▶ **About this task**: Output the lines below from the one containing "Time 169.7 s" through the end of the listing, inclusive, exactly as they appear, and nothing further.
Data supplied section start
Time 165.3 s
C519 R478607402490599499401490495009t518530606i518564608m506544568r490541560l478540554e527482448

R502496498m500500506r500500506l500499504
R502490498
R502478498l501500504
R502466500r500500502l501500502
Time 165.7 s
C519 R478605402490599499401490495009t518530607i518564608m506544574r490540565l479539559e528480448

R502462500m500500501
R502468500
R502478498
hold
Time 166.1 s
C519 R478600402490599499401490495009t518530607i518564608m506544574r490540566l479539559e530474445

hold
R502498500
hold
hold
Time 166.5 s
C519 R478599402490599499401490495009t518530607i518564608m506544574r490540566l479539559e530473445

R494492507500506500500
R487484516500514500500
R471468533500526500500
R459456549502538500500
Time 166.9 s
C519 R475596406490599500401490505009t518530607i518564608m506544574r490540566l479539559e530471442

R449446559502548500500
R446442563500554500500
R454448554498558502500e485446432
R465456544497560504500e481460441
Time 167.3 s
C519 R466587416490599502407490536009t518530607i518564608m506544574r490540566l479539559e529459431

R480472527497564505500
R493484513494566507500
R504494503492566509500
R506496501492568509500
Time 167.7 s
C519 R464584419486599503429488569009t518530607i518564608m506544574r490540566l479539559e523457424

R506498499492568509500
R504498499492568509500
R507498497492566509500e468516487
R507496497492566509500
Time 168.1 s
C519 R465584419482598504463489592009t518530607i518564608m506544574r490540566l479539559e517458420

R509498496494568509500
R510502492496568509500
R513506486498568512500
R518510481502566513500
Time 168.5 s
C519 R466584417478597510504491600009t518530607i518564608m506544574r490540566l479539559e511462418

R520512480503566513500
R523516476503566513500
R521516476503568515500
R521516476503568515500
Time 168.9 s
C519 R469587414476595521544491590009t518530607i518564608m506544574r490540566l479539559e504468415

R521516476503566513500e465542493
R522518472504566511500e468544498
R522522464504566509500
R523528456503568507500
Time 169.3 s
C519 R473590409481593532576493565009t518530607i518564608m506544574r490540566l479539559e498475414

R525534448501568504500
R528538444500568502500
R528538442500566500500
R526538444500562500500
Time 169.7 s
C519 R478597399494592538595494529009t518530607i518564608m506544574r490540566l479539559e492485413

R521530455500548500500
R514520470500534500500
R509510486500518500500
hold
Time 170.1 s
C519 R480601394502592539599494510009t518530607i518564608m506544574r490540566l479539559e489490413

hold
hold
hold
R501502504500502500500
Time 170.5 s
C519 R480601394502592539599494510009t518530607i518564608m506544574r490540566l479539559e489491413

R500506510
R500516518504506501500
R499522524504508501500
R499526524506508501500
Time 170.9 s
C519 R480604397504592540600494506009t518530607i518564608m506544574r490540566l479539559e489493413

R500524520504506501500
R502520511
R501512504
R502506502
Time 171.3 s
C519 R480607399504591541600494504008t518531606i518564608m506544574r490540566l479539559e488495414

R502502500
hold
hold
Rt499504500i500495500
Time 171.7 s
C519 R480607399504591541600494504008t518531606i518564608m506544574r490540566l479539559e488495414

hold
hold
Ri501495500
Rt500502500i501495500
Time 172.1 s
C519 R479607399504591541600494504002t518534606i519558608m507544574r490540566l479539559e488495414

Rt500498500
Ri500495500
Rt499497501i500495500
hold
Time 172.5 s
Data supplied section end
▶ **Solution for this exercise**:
Time 169.7 s
C519 R478597399494592538595494529009t518530607i518564608m506544574r490540566l479539559e492485413

R521530455500548500500
R514520470500534500500
R509510486500518500500
hold
Time 170.1 s
C519 R480601394502592539599494510009t518530607i518564608m506544574r490540566l479539559e489490413

hold
hold
hold
R501502504500502500500
Time 170.5 s
C519 R480601394502592539599494510009t518530607i518564608m506544574r490540566l479539559e489491413

R500506510
R500516518504506501500
R499522524504508501500
R499526524506508501500
Time 170.9 s
C519 R480604397504592540600494506009t518530607i518564608m506544574r490540566l479539559e489493413

R500524520504506501500
R502520511
R501512504
R502506502
Time 171.3 s
C519 R480607399504591541600494504008t518531606i518564608m506544574r490540566l479539559e488495414

R502502500
hold
hold
Rt499504500i500495500
Time 171.7 s
C519 R480607399504591541600494504008t518531606i518564608m506544574r490540566l479539559e488495414

hold
hold
Ri501495500
Rt500502500i501495500
Time 172.1 s
C519 R479607399504591541600494504002t518534606i519558608m507544574r490540566l479539559e488495414

Rt500498500
Ri500495500
Rt499497501i500495500
hold
Time 172.5 s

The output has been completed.